O novo registo chega aos ouvidos do mundo a "navegar entre vários ritmos de matriz africana, como a massemba e o kilapanga de Angola, o batuku de Cabo Verde, o soukous do Congo e o afoxé e o maracatu do Brasil". São ritmos "desconstruídos e reinventados", como conta a nota de imprensa que descreve o álbum, "reivindicando-se não só a origem comum a todos eles mas também imaginando uma sonoridade nova de fronteiras perdidas, que se consolida sobre uma espécie de pátria imaginária feita de memórias rítmicas partilhadas, de lutas atuais e de celebrações necessárias e urgentes".

A celebração é também pelo reencontro de Aline com uma mão-cheia de músicos e artistas que a inspiram. Nomes, escolhidos pelo coração da cantora, que contribuiram para edificar musical e criativamente este trabalho. "Uma Música Angolana" conta com a participação do artista angolano Nástio Mosquito, do cantor brasileiro Vítor Santana e da violoncelista alemã Suzanne Paul. Brisa Marques assina a letra para a melodia composta por João Pires e o fadista Ricardo Ribeiro compôs uma canção inédita para um poema de Pedro Homem de Melo. O álbum resgata ainda uma canção de Paulo Flores, com direito a um novo arranjo. 

A produção do álbum ficou a cargo da própria Aline Frazão. 
 

Como estás, Aline?

Estou bem, dentro do possível. Não vou mentir. Não está fácil. Está tudo muito confuso.

Sei que absorves bastante a energia do mundo, aquilo que te rodeia, o que acontece de bom e de mau. Como é que estás a gerir as tuas emoções neste momento?

Esta guerra na Europa tem estado a afetar-me muito psicologicamente. Não sei se é por ser angolana, por ter passado os anos da infância numa Angola em guerra. Era muito pequena, tinha quatro anos, mas acho que essa experiência afetou-me muito apesar de morar em Luanda que, por ser a capital, acabava por estar mais protegida. A guerra é a devastação humana. É a devastação da esperança. É um mal absolutamente irracional e muito difícil de corrigir. É mesmo muito difícil corrigir uma guerra.
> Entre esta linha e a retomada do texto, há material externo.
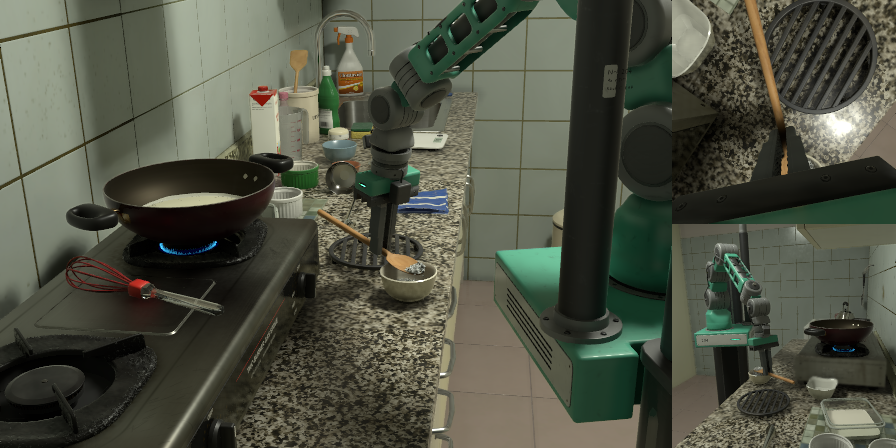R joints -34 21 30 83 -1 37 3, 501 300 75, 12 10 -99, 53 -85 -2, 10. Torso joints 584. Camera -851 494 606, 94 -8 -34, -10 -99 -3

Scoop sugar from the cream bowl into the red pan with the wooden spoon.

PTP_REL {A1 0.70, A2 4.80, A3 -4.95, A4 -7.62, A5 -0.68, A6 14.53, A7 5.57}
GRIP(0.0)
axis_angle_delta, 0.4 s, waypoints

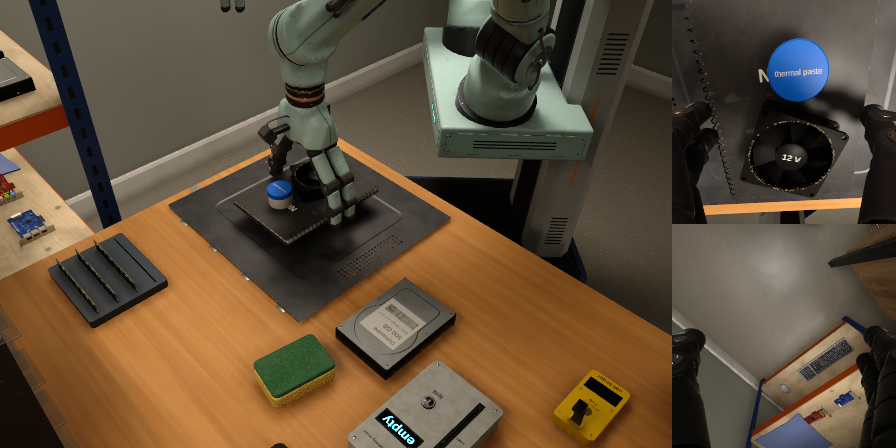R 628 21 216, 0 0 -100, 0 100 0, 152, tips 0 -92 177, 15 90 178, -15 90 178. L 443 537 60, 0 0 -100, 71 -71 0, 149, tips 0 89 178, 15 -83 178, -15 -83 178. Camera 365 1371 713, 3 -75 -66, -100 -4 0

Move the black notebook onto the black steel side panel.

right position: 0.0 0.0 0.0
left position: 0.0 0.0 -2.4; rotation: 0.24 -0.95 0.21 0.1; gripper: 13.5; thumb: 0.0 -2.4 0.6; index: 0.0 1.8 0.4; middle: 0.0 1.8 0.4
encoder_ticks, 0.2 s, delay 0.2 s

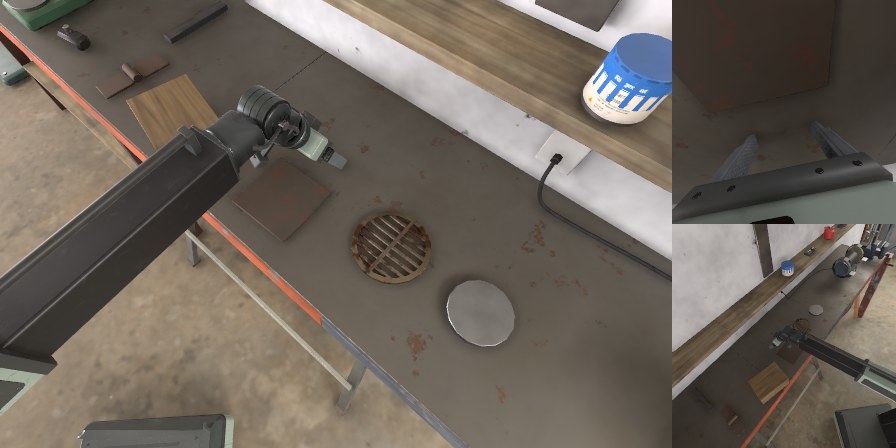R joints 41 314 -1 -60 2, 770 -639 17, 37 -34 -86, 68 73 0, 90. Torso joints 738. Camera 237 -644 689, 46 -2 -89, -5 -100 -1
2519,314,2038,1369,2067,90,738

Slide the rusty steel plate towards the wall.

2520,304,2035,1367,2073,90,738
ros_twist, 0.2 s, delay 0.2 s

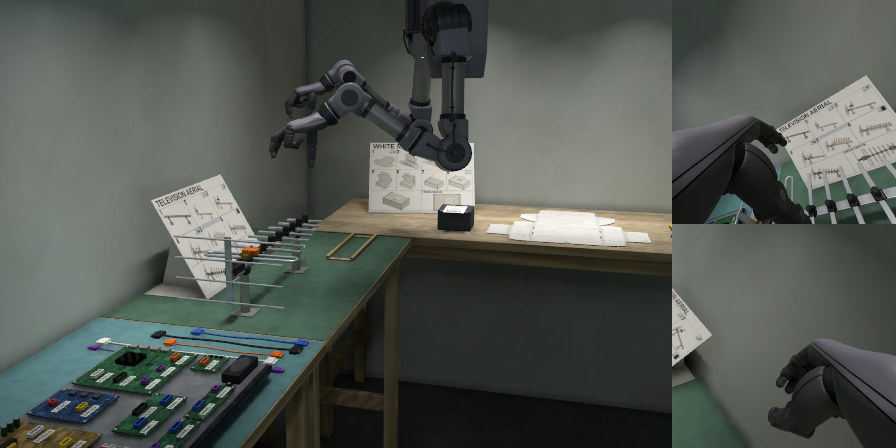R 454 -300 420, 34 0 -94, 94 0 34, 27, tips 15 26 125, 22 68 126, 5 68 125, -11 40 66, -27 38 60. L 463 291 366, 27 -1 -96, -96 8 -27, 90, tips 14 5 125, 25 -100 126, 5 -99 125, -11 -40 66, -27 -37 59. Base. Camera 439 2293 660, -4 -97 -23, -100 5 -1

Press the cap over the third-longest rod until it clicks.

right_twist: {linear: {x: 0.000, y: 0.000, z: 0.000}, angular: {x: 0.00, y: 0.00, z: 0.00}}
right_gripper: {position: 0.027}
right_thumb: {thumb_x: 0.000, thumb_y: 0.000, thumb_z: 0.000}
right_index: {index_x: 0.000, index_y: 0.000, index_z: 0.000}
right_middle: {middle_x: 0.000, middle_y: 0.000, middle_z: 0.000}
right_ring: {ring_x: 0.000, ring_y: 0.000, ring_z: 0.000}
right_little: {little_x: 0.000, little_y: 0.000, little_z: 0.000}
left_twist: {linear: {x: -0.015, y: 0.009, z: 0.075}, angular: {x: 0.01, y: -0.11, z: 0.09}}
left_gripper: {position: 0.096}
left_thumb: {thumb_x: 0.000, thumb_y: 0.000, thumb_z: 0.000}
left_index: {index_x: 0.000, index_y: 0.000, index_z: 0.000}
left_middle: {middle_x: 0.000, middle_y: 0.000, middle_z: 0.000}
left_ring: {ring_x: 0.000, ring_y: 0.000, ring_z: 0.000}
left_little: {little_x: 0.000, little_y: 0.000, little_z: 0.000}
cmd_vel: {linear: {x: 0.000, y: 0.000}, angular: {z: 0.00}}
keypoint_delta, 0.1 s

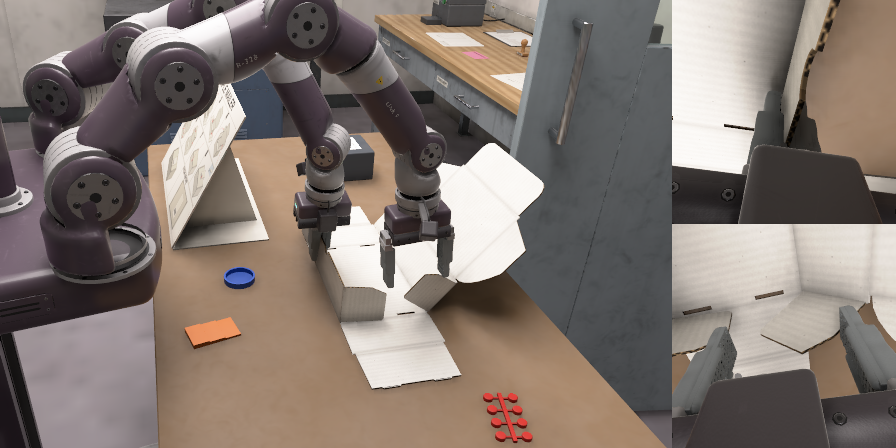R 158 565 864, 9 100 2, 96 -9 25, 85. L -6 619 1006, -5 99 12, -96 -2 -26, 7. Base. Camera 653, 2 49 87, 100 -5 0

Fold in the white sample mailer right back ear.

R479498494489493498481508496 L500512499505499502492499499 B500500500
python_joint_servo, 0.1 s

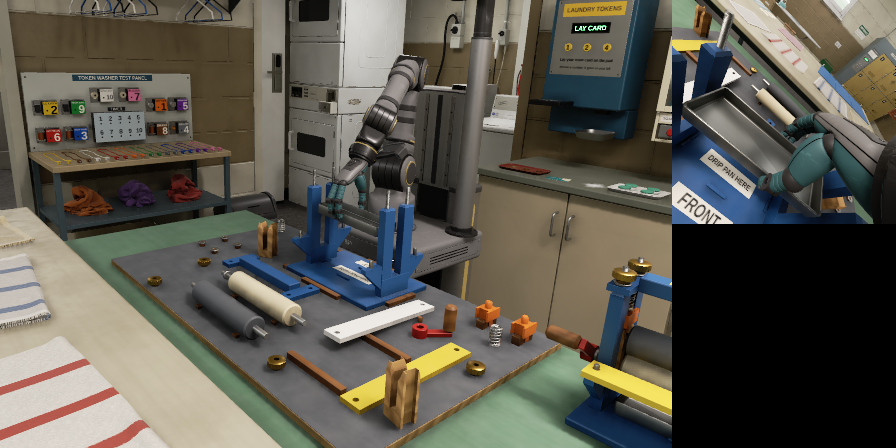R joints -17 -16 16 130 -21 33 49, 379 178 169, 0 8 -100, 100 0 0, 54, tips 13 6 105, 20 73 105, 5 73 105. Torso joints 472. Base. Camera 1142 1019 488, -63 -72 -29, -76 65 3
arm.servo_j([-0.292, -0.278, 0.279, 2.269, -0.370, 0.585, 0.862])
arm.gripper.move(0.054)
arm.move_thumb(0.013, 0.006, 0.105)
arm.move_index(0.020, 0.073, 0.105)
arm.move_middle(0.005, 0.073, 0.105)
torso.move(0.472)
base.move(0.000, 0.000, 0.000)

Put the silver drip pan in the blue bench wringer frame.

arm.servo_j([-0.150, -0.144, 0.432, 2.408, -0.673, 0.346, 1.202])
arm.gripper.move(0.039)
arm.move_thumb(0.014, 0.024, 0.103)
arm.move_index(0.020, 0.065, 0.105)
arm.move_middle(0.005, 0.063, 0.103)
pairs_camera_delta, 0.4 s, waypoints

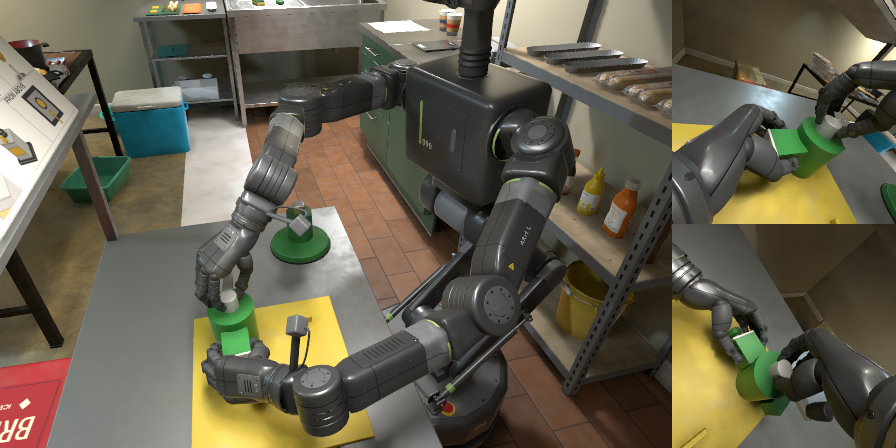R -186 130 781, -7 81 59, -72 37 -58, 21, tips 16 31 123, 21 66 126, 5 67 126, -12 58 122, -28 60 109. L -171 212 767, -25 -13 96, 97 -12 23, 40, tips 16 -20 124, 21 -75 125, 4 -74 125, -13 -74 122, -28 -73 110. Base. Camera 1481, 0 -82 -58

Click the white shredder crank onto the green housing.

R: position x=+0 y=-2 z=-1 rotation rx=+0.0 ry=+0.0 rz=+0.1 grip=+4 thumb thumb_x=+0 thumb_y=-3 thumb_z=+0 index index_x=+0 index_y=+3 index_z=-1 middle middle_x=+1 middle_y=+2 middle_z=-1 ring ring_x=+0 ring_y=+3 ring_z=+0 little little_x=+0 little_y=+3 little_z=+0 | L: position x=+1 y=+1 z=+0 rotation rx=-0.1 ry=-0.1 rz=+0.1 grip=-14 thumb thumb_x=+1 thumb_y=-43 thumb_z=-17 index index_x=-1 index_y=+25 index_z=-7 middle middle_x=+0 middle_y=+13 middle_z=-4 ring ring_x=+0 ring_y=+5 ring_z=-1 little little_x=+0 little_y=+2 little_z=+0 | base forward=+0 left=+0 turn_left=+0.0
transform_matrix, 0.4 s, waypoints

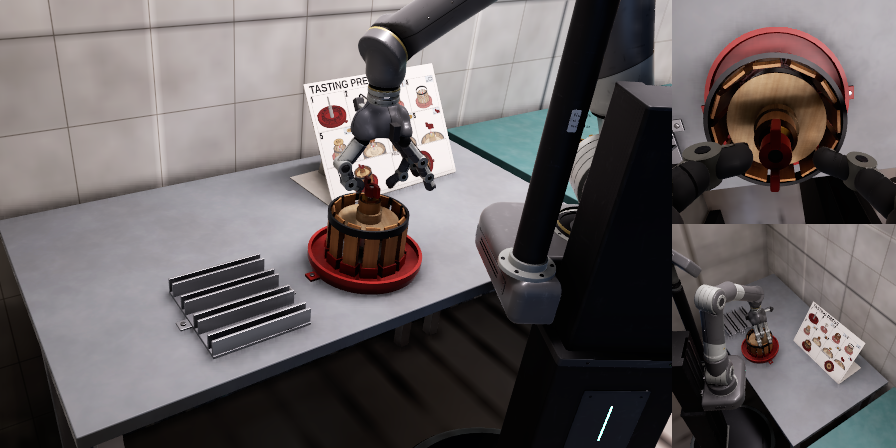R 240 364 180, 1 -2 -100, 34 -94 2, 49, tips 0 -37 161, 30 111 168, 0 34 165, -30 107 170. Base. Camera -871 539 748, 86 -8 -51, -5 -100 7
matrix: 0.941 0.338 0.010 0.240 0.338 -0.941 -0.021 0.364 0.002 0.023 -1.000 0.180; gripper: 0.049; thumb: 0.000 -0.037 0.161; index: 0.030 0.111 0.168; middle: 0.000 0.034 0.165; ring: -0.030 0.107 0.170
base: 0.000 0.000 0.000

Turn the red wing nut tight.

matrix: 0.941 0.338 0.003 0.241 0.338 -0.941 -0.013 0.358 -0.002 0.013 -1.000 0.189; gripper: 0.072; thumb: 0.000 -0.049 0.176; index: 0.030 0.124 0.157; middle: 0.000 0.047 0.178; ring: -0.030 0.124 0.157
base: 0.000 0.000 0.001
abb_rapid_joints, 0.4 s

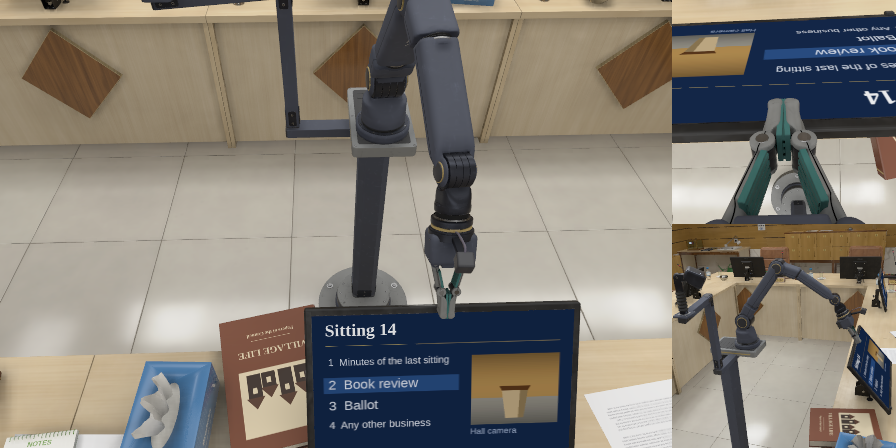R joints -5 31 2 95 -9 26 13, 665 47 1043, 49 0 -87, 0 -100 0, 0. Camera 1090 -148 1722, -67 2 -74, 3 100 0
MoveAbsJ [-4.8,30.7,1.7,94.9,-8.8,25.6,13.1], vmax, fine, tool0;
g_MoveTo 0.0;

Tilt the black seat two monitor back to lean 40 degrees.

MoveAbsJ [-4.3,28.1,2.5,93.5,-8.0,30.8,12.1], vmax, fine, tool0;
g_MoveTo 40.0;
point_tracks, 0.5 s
Que marcas é que a guerra em Angola te deixou?

Só comecei a fazer essa pergunta a mim mesma quando me mudei para a Europa, quando fui viver para Espanha. Comecei a questionar-me quando tinha de explicar o conflito aos europeus ou quando tinha de descrever o modo de vida angolano. Começava com uma contextualização geográfica e depois descrevia o contexto político e falava da guerra civil. Acabava sempre por ser uma versão muito limitada, mas, enquanto respondia à curiosidade dos outros, fui encaixando algumas coisas na minha memória. As recordações são muito maleáveis. Nem sempre temos o controlo total sobre elas. Lembro-me de alguns episódios, dos confrontos em Luanda, dos tiroteios. Lembro-me do medo. Eu, os meus pais e a minha irmã, que tinha apenas um mês, tínhamos de dormir no chão. Às vezes questiono-me: 'como é que os meus pais passaram por aquilo?' É algo inimaginável para a nossa geração. Não tenho recordações particularmente chocantes mas ouvia os relatos dos meus colegas da escola primária que descreviam cenas terríveis, como ver mortos na rua, por exemplo. Isto foi no início dos anos noventa. A guerra só terminou em 2002. Muitos anos de ameaças, deslocações de refugiados e pobreza. Ainda fico apavorada quando oiço fogo de artifício. Apesar de tudo isto, o que vivi não se compara com a experiência da maior parte dos angolanos, sobretudo daqueles que viviam noutras partes do país. É incomparável. Eu vivia numa redoma altamente protegida. 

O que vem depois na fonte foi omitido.